RHIZOMELIC CHONDRODYSPLASIA PUNCTATA SPECTRUM (RCPD)

Patients with classic RCDP (see Table 176-1) have severe skeletal involvement at birth that distinguishes them from those in the Zellweger spectrum (Fig. 162-2). There is rhizomelia (shortening of the proximal limbs) and limited range of movement of the large joints of the extremities. Radiological examination shows extensive calcific stippling that involves the epiphyses of long bones; it is most prominent in the knees, elbows, hips, and shoulders. Coronal clefts of the vertebral bodies are apparent on lateral spine films. RCDP patients also have a flat face with frontal bossing. Cataracts are common, and an ichthyotic skin rash may develop after birth. Severe psy-chomotor retardation is present, and most die before 2 years of age. In addition to this classic RCDP phenotype, mildly affected patients with little or no rhizomelia have been described; some have mild intellectual defects as their only manifestation. Classic RCDP is a PBD caused by mutations in PEX7, the gene encoding the receptor for PTS2 proteins. A few patients with the classic RCDP phenotype (< 10% of the total number of patients) have single-function defect in PTS2-targeted peroxisomal matrix enzymes necessary for normal synthesis of plasmalogen.


ImageBASIC DEFECTS

Over the last two decades, research in model organisms and PBD patients has identified a set of genes and their protein products, termed PEX genes and peroxins, respectively, that are necessary for peroxisome assembly.1,4 Most of these are involved in the targeting and uptake of matrix proteins into the organelle. All of the PBD complementation groups so far defined are explained by mutations in these PEX genes, one particular gene for each complementation group. The number of PEX genes is greater than the number of complementation groups, suggesting there are new groups to recognize. See Weller et al for a review of this topic.4


Peroxisome matrix proteins are synthesized on free cytosolic ribosomes and directed to the organelle by targeting sequences of two types (Fig. 162-3). Peroxisome-targeting signal 1 (PTS1), a C-terminal tripeptide (-SKL or conservative variants thereof), is utilized by more than 90% of the matrix proteins. PTS2, located 5 to 10 residues from the N-terminus, is utilized by a few peroxi-somal matrix proteins, including one involved in β-oxidation (peroxisomal thiolase 1), one involved in α-oxidation, and one involved in plasmalogen synthesis. The PTS1 or PTS2 motifs are bound by specific cytosolic receptors encoded by PEX5 and PEX7, respectively. Docking of the receptor and its bound cargo on the peroxisome membrane is mediated by binding to specific peroxisomal membrane proteins (PEX13, PEX14, PEX17). With the action of additional peroxisomal membrane proteins (PEX2, PEX8, PEX10, PEX12), the newly synthesized matrix proteins are translocated into the organelle, and the receptors are recycled to the cytosol. Recycling of PEX5 requires an unusual monoubiquitination on a conserved cysteine near the N-terminus of the protein.9 The recycling process is facilitated by the action of PEX1, PEX6, PEX22, PEX4, and PEX26. Genetic defects in this subset of PEX genes are responsible for nine PBD complementation groups that are characterized at the cellular level by mislocalization of matrix proteins to the cytosol.
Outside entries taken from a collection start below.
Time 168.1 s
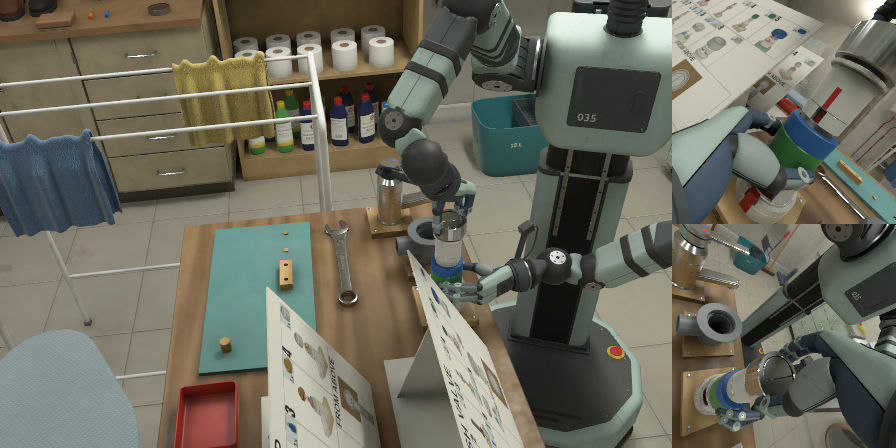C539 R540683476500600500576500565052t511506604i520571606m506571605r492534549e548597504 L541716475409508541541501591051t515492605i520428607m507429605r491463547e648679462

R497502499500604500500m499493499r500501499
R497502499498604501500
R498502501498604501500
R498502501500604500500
The mechanism and signals involved in targeting peroxisomal membrane proteins to the organelle are less well understood, although PEX genes encoding proteins that function in this process have been identified (PEX3, PEX16, PEX19).4 Not surprisingly, genetic defects in this subset of peroxins are responsible for the three PBD complementation groups characterized by lack of detectable peroxisomes.


Recently, an infant with metabolic features consistent with abnormal peroxisome and mi-tochondrial function has been described and represents a different type of PBD.10 In this patient’s cells, there was a defect of organellar fission of both peroxisomes and mitochondria caused by a dominant negative mutation in the dynamin-like protein 1 gene DLP1. This observation, together with studies in model systems, indicates that normal DLP1 function is required for the division of two different subcellular organelles.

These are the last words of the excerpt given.